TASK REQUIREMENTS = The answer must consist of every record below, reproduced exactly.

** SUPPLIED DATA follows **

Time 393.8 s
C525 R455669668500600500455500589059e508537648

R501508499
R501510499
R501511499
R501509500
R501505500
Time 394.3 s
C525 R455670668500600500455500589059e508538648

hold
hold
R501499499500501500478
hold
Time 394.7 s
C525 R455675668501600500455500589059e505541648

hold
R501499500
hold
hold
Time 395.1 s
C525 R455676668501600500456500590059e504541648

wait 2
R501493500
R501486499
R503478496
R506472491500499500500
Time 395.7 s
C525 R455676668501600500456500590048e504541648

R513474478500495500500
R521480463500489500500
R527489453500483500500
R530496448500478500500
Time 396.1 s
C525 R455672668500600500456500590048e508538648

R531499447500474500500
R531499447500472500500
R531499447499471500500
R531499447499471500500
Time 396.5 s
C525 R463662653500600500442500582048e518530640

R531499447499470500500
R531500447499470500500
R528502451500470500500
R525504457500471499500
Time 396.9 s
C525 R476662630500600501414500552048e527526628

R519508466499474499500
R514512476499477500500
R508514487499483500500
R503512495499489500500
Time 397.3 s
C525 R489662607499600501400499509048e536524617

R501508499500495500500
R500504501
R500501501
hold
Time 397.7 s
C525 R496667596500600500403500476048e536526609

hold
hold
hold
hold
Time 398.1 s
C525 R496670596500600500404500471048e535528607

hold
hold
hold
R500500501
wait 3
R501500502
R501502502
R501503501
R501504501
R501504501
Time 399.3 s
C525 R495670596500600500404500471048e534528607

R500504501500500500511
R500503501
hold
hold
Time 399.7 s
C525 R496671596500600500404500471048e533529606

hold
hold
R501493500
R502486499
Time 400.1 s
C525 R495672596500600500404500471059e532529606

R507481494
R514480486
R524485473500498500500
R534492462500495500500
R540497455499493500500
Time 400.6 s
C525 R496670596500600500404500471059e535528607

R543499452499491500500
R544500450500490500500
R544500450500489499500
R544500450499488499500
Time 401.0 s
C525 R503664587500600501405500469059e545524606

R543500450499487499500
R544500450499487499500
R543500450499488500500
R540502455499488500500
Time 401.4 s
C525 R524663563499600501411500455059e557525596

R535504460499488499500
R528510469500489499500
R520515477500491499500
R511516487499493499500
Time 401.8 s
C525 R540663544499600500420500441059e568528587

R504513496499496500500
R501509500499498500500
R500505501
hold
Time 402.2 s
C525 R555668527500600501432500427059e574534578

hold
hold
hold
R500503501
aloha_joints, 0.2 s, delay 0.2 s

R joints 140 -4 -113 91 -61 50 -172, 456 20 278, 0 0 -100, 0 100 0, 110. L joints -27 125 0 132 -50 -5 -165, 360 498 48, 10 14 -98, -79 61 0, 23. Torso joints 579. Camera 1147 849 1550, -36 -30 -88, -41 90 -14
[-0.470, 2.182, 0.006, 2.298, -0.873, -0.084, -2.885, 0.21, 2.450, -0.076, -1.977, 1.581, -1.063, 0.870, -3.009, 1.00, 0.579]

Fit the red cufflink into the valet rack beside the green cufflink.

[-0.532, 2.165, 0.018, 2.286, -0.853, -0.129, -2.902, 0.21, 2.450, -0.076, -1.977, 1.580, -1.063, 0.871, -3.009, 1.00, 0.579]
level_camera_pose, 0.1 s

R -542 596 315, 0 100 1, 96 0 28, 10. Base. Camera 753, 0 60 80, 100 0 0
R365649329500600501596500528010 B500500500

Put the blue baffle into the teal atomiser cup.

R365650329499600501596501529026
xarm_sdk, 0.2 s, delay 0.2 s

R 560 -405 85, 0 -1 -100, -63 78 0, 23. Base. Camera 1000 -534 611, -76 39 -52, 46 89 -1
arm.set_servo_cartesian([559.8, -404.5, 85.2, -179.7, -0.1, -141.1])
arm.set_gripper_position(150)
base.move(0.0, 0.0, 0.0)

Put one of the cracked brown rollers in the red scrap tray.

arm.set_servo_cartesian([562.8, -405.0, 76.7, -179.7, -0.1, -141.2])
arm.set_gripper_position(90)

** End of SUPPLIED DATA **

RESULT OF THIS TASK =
Time 393.8 s
C525 R455669668500600500455500589059e508537648

R501508499
R501510499
R501511499
R501509500
R501505500
Time 394.3 s
C525 R455670668500600500455500589059e508538648

hold
hold
R501499499500501500478
hold
Time 394.7 s
C525 R455675668501600500455500589059e505541648

hold
R501499500
hold
hold
Time 395.1 s
C525 R455676668501600500456500590059e504541648

wait 2
R501493500
R501486499
R503478496
R506472491500499500500
Time 395.7 s
C525 R455676668501600500456500590048e504541648

R513474478500495500500
R521480463500489500500
R527489453500483500500
R530496448500478500500
Time 396.1 s
C525 R455672668500600500456500590048e508538648

R531499447500474500500
R531499447500472500500
R531499447499471500500
R531499447499471500500
Time 396.5 s
C525 R463662653500600500442500582048e518530640

R531499447499470500500
R531500447499470500500
R528502451500470500500
R525504457500471499500
Time 396.9 s
C525 R476662630500600501414500552048e527526628

R519508466499474499500
R514512476499477500500
R508514487499483500500
R503512495499489500500
Time 397.3 s
C525 R489662607499600501400499509048e536524617

R501508499500495500500
R500504501
R500501501
hold
Time 397.7 s
C525 R496667596500600500403500476048e536526609

hold
hold
hold
hold
Time 398.1 s
C525 R496670596500600500404500471048e535528607

hold
hold
hold
R500500501
wait 3
R501500502
R501502502
R501503501
R501504501
R501504501
Time 399.3 s
C525 R495670596500600500404500471048e534528607

R500504501500500500511
R500503501
hold
hold
Time 399.7 s
C525 R496671596500600500404500471048e533529606

hold
hold
R501493500
R502486499
Time 400.1 s
C525 R495672596500600500404500471059e532529606

R507481494
R514480486
R524485473500498500500
R534492462500495500500
R540497455499493500500
Time 400.6 s
C525 R496670596500600500404500471059e535528607

R543499452499491500500
R544500450500490500500
R544500450500489499500
R544500450499488499500
Time 401.0 s
C525 R503664587500600501405500469059e545524606

R543500450499487499500
R544500450499487499500
R543500450499488500500
R540502455499488500500
Time 401.4 s
C525 R524663563499600501411500455059e557525596

R535504460499488499500
R528510469500489499500
R520515477500491499500
R511516487499493499500
Time 401.8 s
C525 R540663544499600500420500441059e568528587

R504513496499496500500
R501509500499498500500
R500505501
hold
Time 402.2 s
C525 R555668527500600501432500427059e574534578

hold
hold
hold
R500503501
aloha_joints, 0.2 s, delay 0.2 s

R joints 140 -4 -113 91 -61 50 -172, 456 20 278, 0 0 -100, 0 100 0, 110. L joints -27 125 0 132 -50 -5 -165, 360 498 48, 10 14 -98, -79 61 0, 23. Torso joints 579. Camera 1147 849 1550, -36 -30 -88, -41 90 -14
[-0.470, 2.182, 0.006, 2.298, -0.873, -0.084, -2.885, 0.21, 2.450, -0.076, -1.977, 1.581, -1.063, 0.870, -3.009, 1.00, 0.579]

Fit the red cufflink into the valet rack beside the green cufflink.

[-0.532, 2.165, 0.018, 2.286, -0.853, -0.129, -2.902, 0.21, 2.450, -0.076, -1.977, 1.580, -1.063, 0.871, -3.009, 1.00, 0.579]
level_camera_pose, 0.1 s

R -542 596 315, 0 100 1, 96 0 28, 10. Base. Camera 753, 0 60 80, 100 0 0
R365649329500600501596500528010 B500500500

Put the blue baffle into the teal atomiser cup.

R365650329499600501596501529026
xarm_sdk, 0.2 s, delay 0.2 s

R 560 -405 85, 0 -1 -100, -63 78 0, 23. Base. Camera 1000 -534 611, -76 39 -52, 46 89 -1
arm.set_servo_cartesian([559.8, -404.5, 85.2, -179.7, -0.1, -141.1])
arm.set_gripper_position(150)
base.move(0.0, 0.0, 0.0)

Put one of the cracked brown rollers in the red scrap tray.

arm.set_servo_cartesian([562.8, -405.0, 76.7, -179.7, -0.1, -141.2])
arm.set_gripper_position(90)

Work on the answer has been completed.